Advantageous Effects of Invention

According to the above-described aspects (1) to (11), appropriate control can be performed according to a situation at the time of interruption.

BRIEF DESCRIPTION OF DRAWINGS

FIG. 1 is a configuration diagram of a vehicle system using a vehicle control device according to an embodiment.

FIG. 2 is a functional configuration diagram of a first controller and a second controller.

FIG. 3 is a diagram showing an example of corresponding relationships between driving modes, control states of a host vehicle, and tasks.

FIG. 4 is a diagram showing a state in which an interrupting vehicle is recognized in a merging situation.

FIG. 5 is a diagram showing a state in which an interrupting vehicle is recognized in a lane change situation.

FIG. 6 is a diagram for describing an inter-vehicle distance at an end point.

FIG. 7 is a diagram for describing processing characteristics when a third reference inter-vehicle distance is decided based on the speed of a host vehicle.

FIG. 8 is a diagram for describing processing characteristics when a fourth reference inter-vehicle distance is decided based on the speed of the host vehicle.

FIG. 9 is a diagram for describing processing characteristics when a fifth reference inter-vehicle distance is decided based on the speed of the host vehicle.

FIG. 10 is a diagram for describing condition (5).

FIG. 11 is a flowchart showing an example of a flow of a process executed by a mode change processor.

DESCRIPTION OF EMBODIMENTS

Embodiments of a vehicle control device, a vehicle control method, and a program of the present invention will be described below with reference to the drawings.

[Overall Configuration]

FIG. 1 is a configuration diagram of a vehicle system 1 using the vehicle control device according to an embodiment. A vehicle in which the vehicle system 1 is mounted is, for example, a vehicle such as a two-wheeled vehicle, a three-wheeled vehicle, or a four-wheeled vehicle, and a drive source thereof is an internal combustion engine such as a diesel engine or a gasoline engine, an electric motor, or a combination thereof.

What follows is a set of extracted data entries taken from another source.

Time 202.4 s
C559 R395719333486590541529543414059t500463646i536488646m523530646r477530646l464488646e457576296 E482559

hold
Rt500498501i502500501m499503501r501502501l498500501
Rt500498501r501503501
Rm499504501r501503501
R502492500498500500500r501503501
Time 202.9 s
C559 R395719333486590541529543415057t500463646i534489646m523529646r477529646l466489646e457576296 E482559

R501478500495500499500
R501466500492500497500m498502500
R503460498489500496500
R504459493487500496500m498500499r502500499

The electric motor operates using electric power generated by a power generator connected to the internal combustion engine or electric power that is supplied when a secondary battery or a fuel cell is discharged.

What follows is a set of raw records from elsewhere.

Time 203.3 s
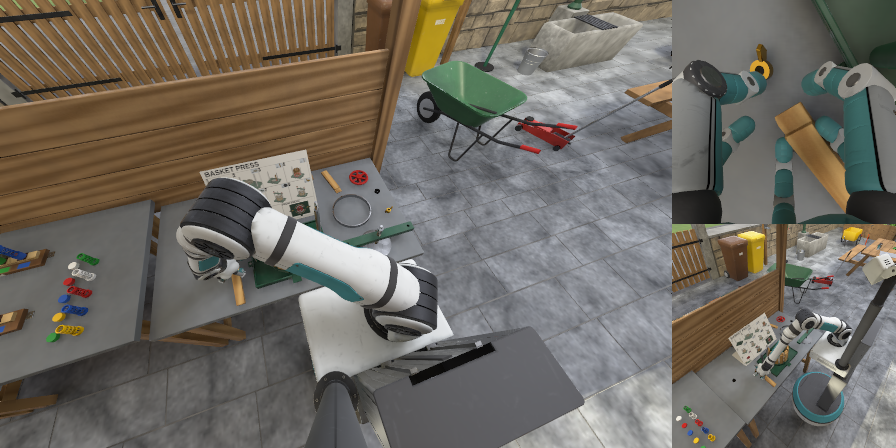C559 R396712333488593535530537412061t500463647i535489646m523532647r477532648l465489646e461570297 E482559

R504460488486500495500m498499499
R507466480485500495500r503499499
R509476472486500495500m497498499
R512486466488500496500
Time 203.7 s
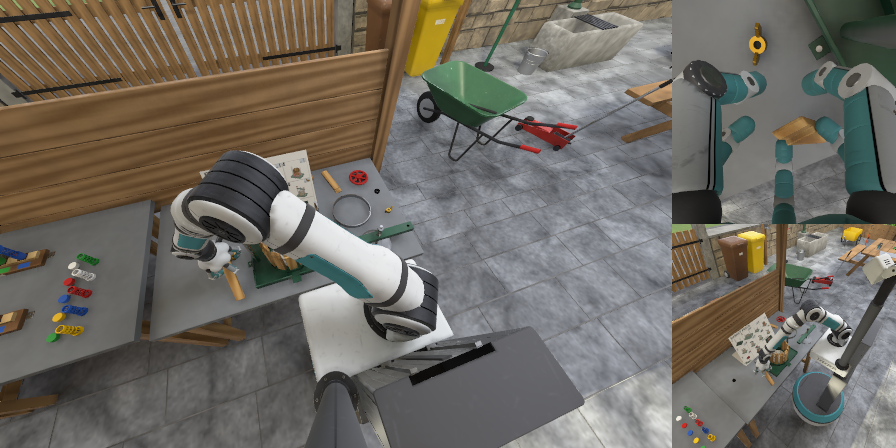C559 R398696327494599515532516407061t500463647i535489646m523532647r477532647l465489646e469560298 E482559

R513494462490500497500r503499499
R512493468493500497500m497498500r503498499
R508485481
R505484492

For example, the vehicle system 1 includes a camera 10, a radar device 12, a light detection and ranging (LIDAR) sensor 14, a physical object recognition device 16, a communication device 20, a human machine interface (HMI) 30, a vehicle sensor 40, a navigation device 50, a map positioning unit (MPU) 60, a driver monitor camera 70, driving operators 80, an automated driving control device 100, a travel driving force output device 200, a brake device 210, and a steering device 220. Such devices and equipment are connected to each other by a multiplex communication line such as a controller area network (CAN) communication line, a serial communication line, or a wireless communication network. Also, the configuration shown in FIG. 1 is merely an example and some of the components may be omitted or other components may be further added.

For example, the camera 10 is a digital camera using a solid-state imaging element such as a charge-coupled device (CCD) or a complementary metal-oxide semiconductor (CMOS). The camera 10 is attached to any location on the vehicle (hereinafter referred to as a host vehicle M) in which the vehicle system 1 is mounted. When the view in front of the host vehicle M is imaged, the camera 10 is attached to an upper part of a front windshield, a rear surface of a rearview mirror, or the like. For example, the camera 10 periodically and iteratively images the surroundings of the host vehicle M. The camera 10 may be a stereo camera.

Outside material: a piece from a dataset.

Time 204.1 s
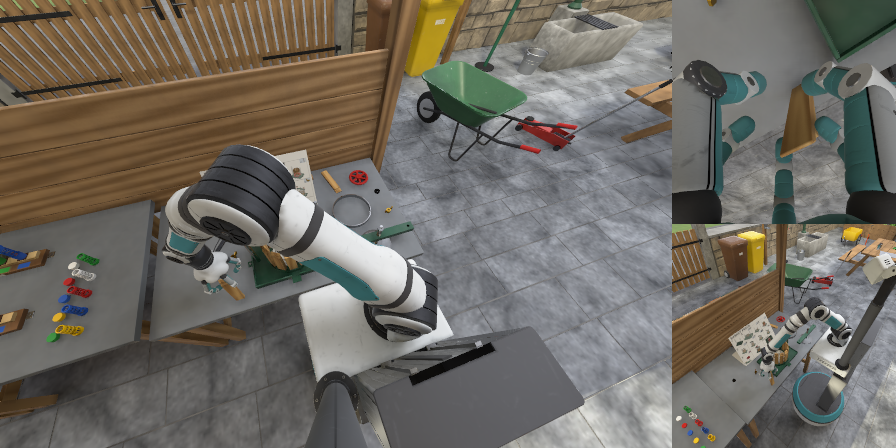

The radar device 12 radiates radio waves such as millimeter waves around the host vehicle M and detects at least a position (a distance to and a direction) of a physical object by detecting radio waves (reflected waves) reflected by the physical object. The radar device 12 is attached to any location on the host vehicle M. The radar device 12 may detect a position and a speed of the physical object in a frequency modulated continuous wave (FM-CW) scheme.

The LIDAR sensor 14 radiates light (or electromagnetic waves having a wavelength close to light) to the vicinity of the host vehicle M and measures scattered light. The LIDAR sensor 14 detects a distance to an object based on time from light emission to light reception. The radiated light is, for example, pulsed laser light. The LIDAR sensor 14 is attached to any location on the host vehicle M.

The physical object recognition device 16 performs a sensor fusion process on detection results from some or all of the camera 10, the radar device 12, and the LIDAR sensor 14 to recognize a position, a type, a speed, and the like of a physical object. The physical object recognition device 16 outputs recognition results to the automated driving control device 100. The physical object recognition device 16 may output detection results of the camera 10, the radar device 12, and the LIDAR sensor 14 to the automated driving control device 100 as they are. The physical object recognition device 16 may be omitted from the vehicle system 1.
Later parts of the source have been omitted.